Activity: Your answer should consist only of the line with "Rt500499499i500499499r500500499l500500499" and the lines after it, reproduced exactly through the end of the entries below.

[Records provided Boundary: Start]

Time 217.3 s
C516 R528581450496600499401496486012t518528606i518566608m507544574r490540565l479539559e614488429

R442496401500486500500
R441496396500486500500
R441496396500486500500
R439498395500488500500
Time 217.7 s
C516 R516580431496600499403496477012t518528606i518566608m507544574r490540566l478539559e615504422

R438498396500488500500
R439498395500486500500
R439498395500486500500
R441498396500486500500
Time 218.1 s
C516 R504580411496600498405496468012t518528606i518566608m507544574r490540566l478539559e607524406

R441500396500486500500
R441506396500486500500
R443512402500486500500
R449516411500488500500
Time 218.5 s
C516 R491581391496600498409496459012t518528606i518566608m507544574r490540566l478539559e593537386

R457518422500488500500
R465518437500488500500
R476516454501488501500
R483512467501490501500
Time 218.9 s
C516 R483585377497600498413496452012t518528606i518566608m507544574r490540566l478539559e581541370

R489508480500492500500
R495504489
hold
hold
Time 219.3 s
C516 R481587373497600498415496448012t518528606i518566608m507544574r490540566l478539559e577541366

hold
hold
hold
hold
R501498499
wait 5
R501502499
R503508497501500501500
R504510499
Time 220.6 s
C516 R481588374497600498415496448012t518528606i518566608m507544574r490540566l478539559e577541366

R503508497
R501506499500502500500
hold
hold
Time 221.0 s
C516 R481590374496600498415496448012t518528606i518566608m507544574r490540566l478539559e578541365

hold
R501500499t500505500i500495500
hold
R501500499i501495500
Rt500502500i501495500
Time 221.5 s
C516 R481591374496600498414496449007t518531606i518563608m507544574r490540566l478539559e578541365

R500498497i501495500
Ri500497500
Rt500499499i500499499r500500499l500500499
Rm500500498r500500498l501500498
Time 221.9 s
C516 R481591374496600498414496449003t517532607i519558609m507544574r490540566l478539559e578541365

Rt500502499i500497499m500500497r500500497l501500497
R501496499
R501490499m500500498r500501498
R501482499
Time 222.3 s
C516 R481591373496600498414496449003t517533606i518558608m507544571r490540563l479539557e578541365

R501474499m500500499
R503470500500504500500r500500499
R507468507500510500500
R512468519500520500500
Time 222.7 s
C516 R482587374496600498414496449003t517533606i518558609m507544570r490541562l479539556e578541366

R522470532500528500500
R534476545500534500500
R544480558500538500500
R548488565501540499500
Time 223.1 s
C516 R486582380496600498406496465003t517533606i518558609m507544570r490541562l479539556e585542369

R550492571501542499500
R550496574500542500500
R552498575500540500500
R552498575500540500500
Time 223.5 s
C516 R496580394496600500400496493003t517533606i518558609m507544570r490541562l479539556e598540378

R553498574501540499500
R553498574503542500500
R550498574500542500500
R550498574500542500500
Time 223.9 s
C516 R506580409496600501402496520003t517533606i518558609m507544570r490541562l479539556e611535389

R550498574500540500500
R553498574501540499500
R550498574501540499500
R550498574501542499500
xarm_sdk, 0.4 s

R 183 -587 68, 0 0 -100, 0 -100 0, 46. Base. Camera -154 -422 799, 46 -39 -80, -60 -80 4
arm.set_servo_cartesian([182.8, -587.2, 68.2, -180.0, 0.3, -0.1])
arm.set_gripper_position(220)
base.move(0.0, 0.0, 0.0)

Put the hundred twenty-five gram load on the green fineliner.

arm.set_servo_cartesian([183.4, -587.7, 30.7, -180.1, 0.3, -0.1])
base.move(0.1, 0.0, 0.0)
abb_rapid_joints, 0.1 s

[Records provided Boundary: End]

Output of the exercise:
Rt500499499i500499499r500500499l500500499
Rm500500498r500500498l501500498
Time 221.9 s
C516 R481591374496600498414496449003t517532607i519558609m507544574r490540566l478539559e578541365

Rt500502499i500497499m500500497r500500497l501500497
R501496499
R501490499m500500498r500501498
R501482499
Time 222.3 s
C516 R481591373496600498414496449003t517533606i518558608m507544571r490540563l479539557e578541365

R501474499m500500499
R503470500500504500500r500500499
R507468507500510500500
R512468519500520500500
Time 222.7 s
C516 R482587374496600498414496449003t517533606i518558609m507544570r490541562l479539556e578541366

R522470532500528500500
R534476545500534500500
R544480558500538500500
R548488565501540499500
Time 223.1 s
C516 R486582380496600498406496465003t517533606i518558609m507544570r490541562l479539556e585542369

R550492571501542499500
R550496574500542500500
R552498575500540500500
R552498575500540500500
Time 223.5 s
C516 R496580394496600500400496493003t517533606i518558609m507544570r490541562l479539556e598540378

R553498574501540499500
R553498574503542500500
R550498574500542500500
R550498574500542500500
Time 223.9 s
C516 R506580409496600501402496520003t517533606i518558609m507544570r490541562l479539556e611535389

R550498574500540500500
R553498574501540499500
R550498574501540499500
R550498574501542499500
xarm_sdk, 0.4 s

R 183 -587 68, 0 0 -100, 0 -100 0, 46. Base. Camera -154 -422 799, 46 -39 -80, -60 -80 4
arm.set_servo_cartesian([182.8, -587.2, 68.2, -180.0, 0.3, -0.1])
arm.set_gripper_position(220)
base.move(0.0, 0.0, 0.0)

Put the hundred twenty-five gram load on the green fineliner.

arm.set_servo_cartesian([183.4, -587.7, 30.7, -180.1, 0.3, -0.1])
base.move(0.1, 0.0, 0.0)
abb_rapid_joints, 0.1 s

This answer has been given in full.